Mais tout le monde avait remarqué la singularité de ses habitudes. Ses constantes expéditions au dehors donnaient à ses allures des apparences mystérieuses et excentriques. Jamais on ne vit jeune débauché plus désordonné, plus irrégulier que ce vieillard. Il rentrait ou ne rentrait pas pour ses repas, mangeait n’importe quoi à n’importe quel moment. Il sortait à toute heure de jour et de nuit, découchait souvent et disparaissait des semaines entières. Puis il recevait d’étranges visites : on voyait sonner à sa porte des drôles à tournure suspecte et des hommes de mauvaise mine.
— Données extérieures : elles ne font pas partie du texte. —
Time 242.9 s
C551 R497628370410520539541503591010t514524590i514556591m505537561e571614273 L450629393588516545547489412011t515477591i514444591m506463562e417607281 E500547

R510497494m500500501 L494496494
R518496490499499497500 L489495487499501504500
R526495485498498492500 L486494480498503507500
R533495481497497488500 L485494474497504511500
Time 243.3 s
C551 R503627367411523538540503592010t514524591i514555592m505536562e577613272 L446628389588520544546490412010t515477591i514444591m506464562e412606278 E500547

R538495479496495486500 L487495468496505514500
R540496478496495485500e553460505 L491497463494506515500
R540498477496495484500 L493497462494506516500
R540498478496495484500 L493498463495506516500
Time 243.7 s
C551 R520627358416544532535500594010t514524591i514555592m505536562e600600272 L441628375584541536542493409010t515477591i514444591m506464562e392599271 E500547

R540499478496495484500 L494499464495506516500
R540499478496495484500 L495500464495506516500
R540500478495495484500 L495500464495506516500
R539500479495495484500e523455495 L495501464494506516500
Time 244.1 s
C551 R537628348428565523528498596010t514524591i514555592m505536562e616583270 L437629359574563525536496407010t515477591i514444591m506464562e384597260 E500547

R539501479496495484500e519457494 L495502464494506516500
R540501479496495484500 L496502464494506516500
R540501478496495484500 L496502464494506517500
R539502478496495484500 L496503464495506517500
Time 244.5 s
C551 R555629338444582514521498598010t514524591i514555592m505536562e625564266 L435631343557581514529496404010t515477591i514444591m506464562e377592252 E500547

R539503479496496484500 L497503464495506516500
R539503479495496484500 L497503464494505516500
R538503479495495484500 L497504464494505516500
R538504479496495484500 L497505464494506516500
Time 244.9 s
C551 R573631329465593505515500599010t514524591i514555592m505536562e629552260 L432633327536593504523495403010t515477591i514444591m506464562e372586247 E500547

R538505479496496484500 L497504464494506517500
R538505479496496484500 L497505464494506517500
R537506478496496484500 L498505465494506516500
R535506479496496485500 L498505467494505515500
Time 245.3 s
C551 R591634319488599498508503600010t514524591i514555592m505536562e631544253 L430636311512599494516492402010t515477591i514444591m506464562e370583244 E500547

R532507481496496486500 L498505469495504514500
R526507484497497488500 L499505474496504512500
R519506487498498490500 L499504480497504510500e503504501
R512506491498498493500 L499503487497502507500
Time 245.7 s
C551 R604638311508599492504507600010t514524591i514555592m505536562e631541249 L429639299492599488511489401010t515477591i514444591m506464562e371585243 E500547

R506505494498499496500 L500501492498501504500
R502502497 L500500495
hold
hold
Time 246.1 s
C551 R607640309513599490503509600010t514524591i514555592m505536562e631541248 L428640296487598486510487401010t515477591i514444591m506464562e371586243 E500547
Cette vie décousue l’avait quelque peu déconsidéré. On croyait voir en lui un affreux libertin dépensant ses revenus à courir le guilledou. On disait : « N’est-ce pas une honte, un homme de cet âge ! » Il savait ces cancans et en riait. Cela n’empêchait pas plusieurs locataires de rechercher sa société et de lui faire la cour. On l’invitait à dîner ; il refusait presque toujours.

Il ne voyait guère qu’une personne de la maison, mais alors dans la plus grande intimité, si bien qu’il était chez elle plus souvent que chez lui. C’était une femme veuve qui, depuis plus de quinze ans, occupait un appartement au troisième étage, madame Gerdy. Elle demeurait avec son fils Noël qu’elle adorait.